Partem de fatalidades, de casos particulares que comovem (como a morte negligenciada de crianças), para o geral. Querem nos fazer ver a exceção como a regra. Como os adeptos do positivismo criminológico, analisam os casos práticos mais notáveis, mas esquecem-se dos milhares de outros exemplos que não são convenientes à pesquisa.

É realmente a arma de fogo o problema da criminalidade crescente? Seria, então, o veículo o problema das alarmantes mortes no trânsito? O dinheiro, por sua vez, a causa para o aumento do tráfico de drogas, já que ninguém a fornece gratuitamente? Se respondermos positivamente, por coerência e lógica, devemos fazer campanhas para que entreguem não apenas as armas, mas seus veículos, seu dinheiro, enfim, assim daríamos um “golpe” fantástico, com uma redução abismal, nos números desagradáveis.

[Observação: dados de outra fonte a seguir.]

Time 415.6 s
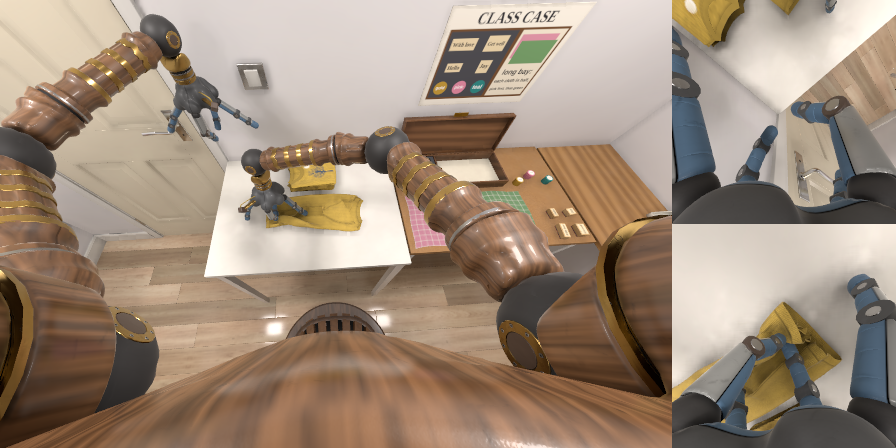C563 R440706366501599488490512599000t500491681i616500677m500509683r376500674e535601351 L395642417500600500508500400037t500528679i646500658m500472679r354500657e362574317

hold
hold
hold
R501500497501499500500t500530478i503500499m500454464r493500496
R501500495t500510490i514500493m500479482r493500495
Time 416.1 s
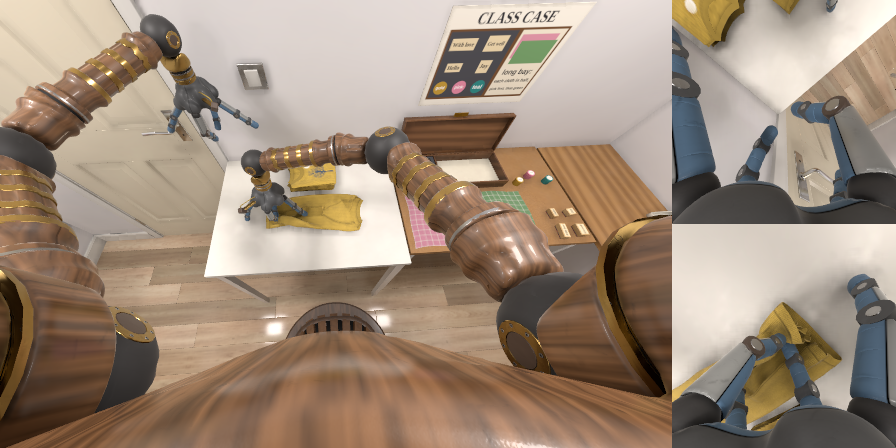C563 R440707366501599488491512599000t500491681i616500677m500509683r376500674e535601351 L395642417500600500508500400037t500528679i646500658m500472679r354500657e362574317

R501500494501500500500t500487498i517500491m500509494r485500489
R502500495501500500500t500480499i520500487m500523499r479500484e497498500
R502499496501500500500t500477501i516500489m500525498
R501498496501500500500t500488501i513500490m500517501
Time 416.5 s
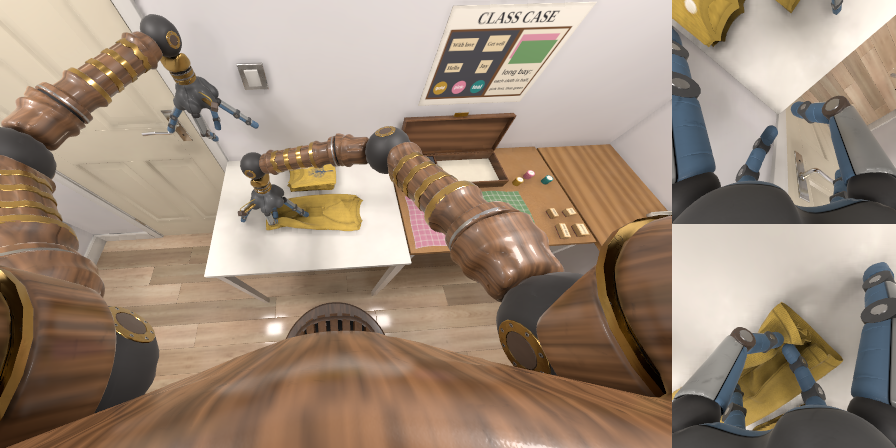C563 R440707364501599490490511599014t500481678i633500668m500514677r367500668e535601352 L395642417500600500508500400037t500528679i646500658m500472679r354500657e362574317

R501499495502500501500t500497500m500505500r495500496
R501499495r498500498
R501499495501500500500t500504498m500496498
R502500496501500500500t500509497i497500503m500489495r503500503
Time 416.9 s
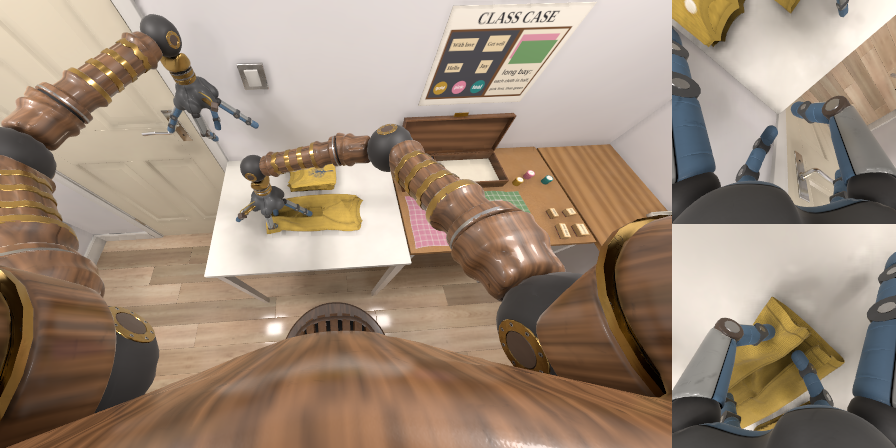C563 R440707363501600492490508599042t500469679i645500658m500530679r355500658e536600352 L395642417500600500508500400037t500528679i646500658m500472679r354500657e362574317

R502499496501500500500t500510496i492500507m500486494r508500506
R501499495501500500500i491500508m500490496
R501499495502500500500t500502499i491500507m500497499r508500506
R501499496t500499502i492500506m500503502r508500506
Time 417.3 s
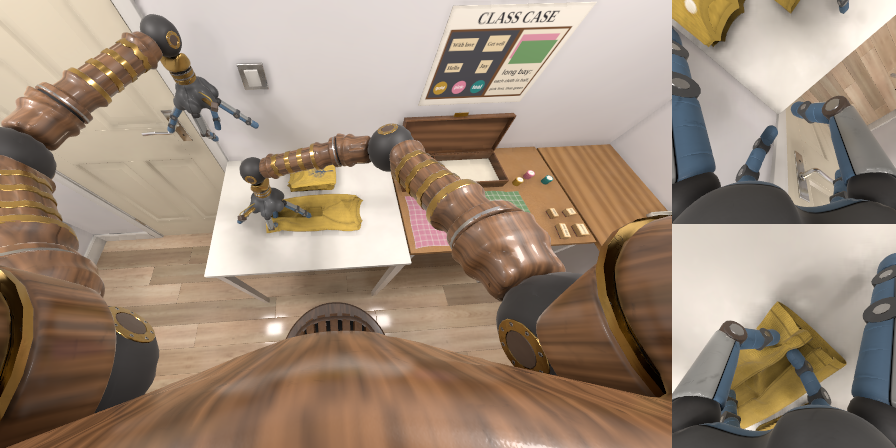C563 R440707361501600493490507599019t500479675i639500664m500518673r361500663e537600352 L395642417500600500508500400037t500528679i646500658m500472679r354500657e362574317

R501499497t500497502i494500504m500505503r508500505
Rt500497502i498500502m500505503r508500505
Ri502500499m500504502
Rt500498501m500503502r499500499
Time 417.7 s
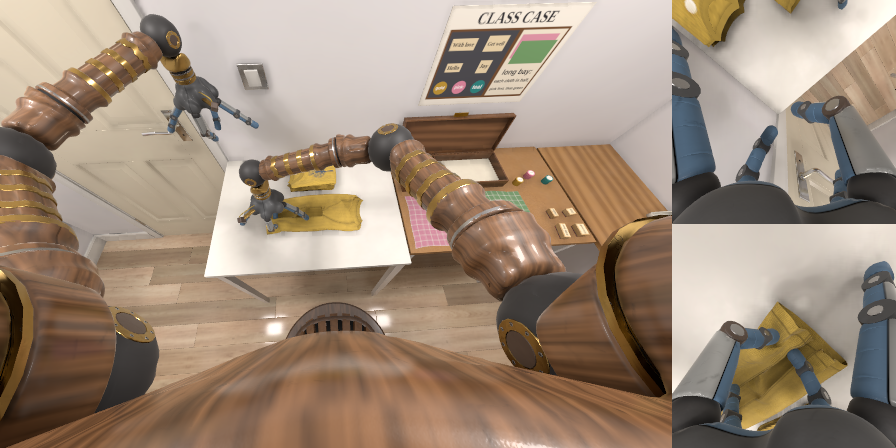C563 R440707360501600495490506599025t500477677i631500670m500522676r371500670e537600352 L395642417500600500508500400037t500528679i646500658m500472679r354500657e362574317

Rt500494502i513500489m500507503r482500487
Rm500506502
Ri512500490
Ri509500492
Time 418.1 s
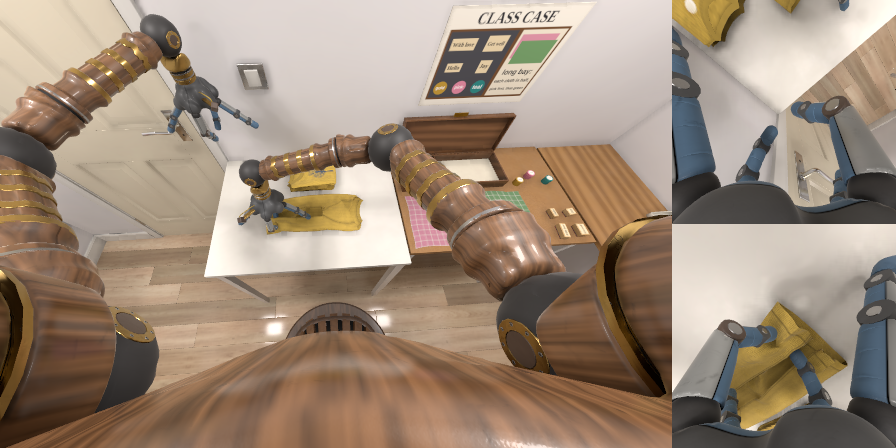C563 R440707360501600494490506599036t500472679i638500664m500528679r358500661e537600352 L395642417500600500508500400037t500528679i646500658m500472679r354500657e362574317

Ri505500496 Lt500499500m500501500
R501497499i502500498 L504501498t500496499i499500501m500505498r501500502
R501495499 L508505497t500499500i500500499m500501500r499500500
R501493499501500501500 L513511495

Não negamos que a arma de fogo figure como um dos ingredientes da criminalidade, parece-nos evidente que sim, mas não pela arma solitariamente. Há sempre alguém a puxar o gatilho, como sempre haverá alguém guiando um veículo, usando o seu dinheiro para inúmeras finalidades! Não estaria aqui o problema?! No ser humano! É justamente por isso que existem regras, procedimentos rígidos, para que um cidadão possua legitimamente uma arma de fogo.

Estudo divulgado pelas Nações Unidas em 2011 (veja link aqui mesmo no blog) aponta que há uma relação clara entre crime e desenvolvimento. Os países com grandes disparidades nos níveis de renda estão quatro vezes mais sujeitos a serem atingidos por crimes violentos do que em sociedades mais equitativas, ou seja, nosso problema, portanto, o nosso foco, é a falta de políticas que combatam essas desigualdades.

Dessa forma, faço aqui, uma crítica franca, honesta, serena, endereçada apenas aos apaixonados pela causa do desarmamento como se a mesma fosse a panaceia de todos os nossos problemas na área de segurança pública. Antes de “exigirmos” que as pessoas entreguem suas armas, peçamos que elas mesmas se entreguem na construção de um país mais justo, escolhendo bons representantes que priorizem o combate às causas dessas gritantes desigualdades sociais.

A criminalidade é um fenômeno social que, por razões óbvias, somente se transforma pela ação do próprio homem e não pela simples existência de instrumentos potencialmente lesivos em suas mãos. O bom homem, sem que lhe tenham dado justos motivos, jamais se utilizará de uma arma de fogo. E nesse aspecto, o Estado tem papel fundamental, reduzindo as tensões provocadas por sua ausência em diversas áreas de sua responsabilidade.